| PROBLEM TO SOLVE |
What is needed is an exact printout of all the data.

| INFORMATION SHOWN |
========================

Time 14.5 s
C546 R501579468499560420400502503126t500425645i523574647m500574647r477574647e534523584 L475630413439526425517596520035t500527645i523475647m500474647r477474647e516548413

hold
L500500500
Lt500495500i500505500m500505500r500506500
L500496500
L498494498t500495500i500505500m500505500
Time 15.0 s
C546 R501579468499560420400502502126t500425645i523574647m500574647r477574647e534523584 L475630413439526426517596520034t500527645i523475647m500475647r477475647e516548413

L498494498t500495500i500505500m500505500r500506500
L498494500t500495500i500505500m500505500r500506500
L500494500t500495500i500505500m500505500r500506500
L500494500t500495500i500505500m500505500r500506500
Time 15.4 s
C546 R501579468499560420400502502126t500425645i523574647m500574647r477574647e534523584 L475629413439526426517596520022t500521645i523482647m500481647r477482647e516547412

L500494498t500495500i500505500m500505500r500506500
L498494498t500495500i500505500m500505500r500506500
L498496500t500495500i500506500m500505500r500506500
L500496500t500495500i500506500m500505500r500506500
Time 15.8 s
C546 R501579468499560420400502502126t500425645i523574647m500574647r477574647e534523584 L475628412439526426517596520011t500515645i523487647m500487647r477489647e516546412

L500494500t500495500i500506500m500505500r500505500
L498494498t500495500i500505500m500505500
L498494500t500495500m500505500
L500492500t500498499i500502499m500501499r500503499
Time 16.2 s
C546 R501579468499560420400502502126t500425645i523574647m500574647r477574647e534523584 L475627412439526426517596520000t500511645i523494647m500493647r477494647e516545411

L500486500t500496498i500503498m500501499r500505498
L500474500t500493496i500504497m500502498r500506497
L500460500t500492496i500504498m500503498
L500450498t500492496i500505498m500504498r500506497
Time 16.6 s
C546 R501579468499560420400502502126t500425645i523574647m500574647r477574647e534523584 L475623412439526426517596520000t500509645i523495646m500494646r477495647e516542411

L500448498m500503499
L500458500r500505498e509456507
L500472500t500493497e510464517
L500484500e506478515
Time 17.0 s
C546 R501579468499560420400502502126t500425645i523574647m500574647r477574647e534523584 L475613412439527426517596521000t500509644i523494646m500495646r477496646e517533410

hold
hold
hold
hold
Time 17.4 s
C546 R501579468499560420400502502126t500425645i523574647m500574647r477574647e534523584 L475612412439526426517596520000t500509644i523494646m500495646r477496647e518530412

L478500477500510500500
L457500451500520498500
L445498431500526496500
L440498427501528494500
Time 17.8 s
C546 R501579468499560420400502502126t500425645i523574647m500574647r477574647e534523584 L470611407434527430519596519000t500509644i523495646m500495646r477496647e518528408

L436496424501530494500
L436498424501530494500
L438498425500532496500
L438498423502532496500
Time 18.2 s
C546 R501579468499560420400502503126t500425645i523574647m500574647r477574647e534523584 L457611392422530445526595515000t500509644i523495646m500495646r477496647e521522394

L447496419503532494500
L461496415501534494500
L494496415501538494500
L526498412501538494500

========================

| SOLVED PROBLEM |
Time 14.5 s
C546 R501579468499560420400502503126t500425645i523574647m500574647r477574647e534523584 L475630413439526425517596520035t500527645i523475647m500474647r477474647e516548413

hold
L500500500
Lt500495500i500505500m500505500r500506500
L500496500
L498494498t500495500i500505500m500505500
Time 15.0 s
C546 R501579468499560420400502502126t500425645i523574647m500574647r477574647e534523584 L475630413439526426517596520034t500527645i523475647m500475647r477475647e516548413

L498494498t500495500i500505500m500505500r500506500
L498494500t500495500i500505500m500505500r500506500
L500494500t500495500i500505500m500505500r500506500
L500494500t500495500i500505500m500505500r500506500
Time 15.4 s
C546 R501579468499560420400502502126t500425645i523574647m500574647r477574647e534523584 L475629413439526426517596520022t500521645i523482647m500481647r477482647e516547412

L500494498t500495500i500505500m500505500r500506500
L498494498t500495500i500505500m500505500r500506500
L498496500t500495500i500506500m500505500r500506500
L500496500t500495500i500506500m500505500r500506500
Time 15.8 s
C546 R501579468499560420400502502126t500425645i523574647m500574647r477574647e534523584 L475628412439526426517596520011t500515645i523487647m500487647r477489647e516546412

L500494500t500495500i500506500m500505500r500505500
L498494498t500495500i500505500m500505500
L498494500t500495500m500505500
L500492500t500498499i500502499m500501499r500503499
Time 16.2 s
C546 R501579468499560420400502502126t500425645i523574647m500574647r477574647e534523584 L475627412439526426517596520000t500511645i523494647m500493647r477494647e516545411

L500486500t500496498i500503498m500501499r500505498
L500474500t500493496i500504497m500502498r500506497
L500460500t500492496i500504498m500503498
L500450498t500492496i500505498m500504498r500506497
Time 16.6 s
C546 R501579468499560420400502502126t500425645i523574647m500574647r477574647e534523584 L475623412439526426517596520000t500509645i523495646m500494646r477495647e516542411

L500448498m500503499
L500458500r500505498e509456507
L500472500t500493497e510464517
L500484500e506478515
Time 17.0 s
C546 R501579468499560420400502502126t500425645i523574647m500574647r477574647e534523584 L475613412439527426517596521000t500509644i523494646m500495646r477496646e517533410

hold
hold
hold
hold
Time 17.4 s
C546 R501579468499560420400502502126t500425645i523574647m500574647r477574647e534523584 L475612412439526426517596520000t500509644i523494646m500495646r477496647e518530412

L478500477500510500500
L457500451500520498500
L445498431500526496500
L440498427501528494500
Time 17.8 s
C546 R501579468499560420400502502126t500425645i523574647m500574647r477574647e534523584 L470611407434527430519596519000t500509644i523495646m500495646r477496647e518528408

L436496424501530494500
L436498424501530494500
L438498425500532496500
L438498423502532496500
Time 18.2 s
C546 R501579468499560420400502503126t500425645i523574647m500574647r477574647e534523584 L457611392422530445526595515000t500509644i523495646m500495646r477496647e521522394

L447496419503532494500
L461496415501534494500
L494496415501538494500
L526498412501538494500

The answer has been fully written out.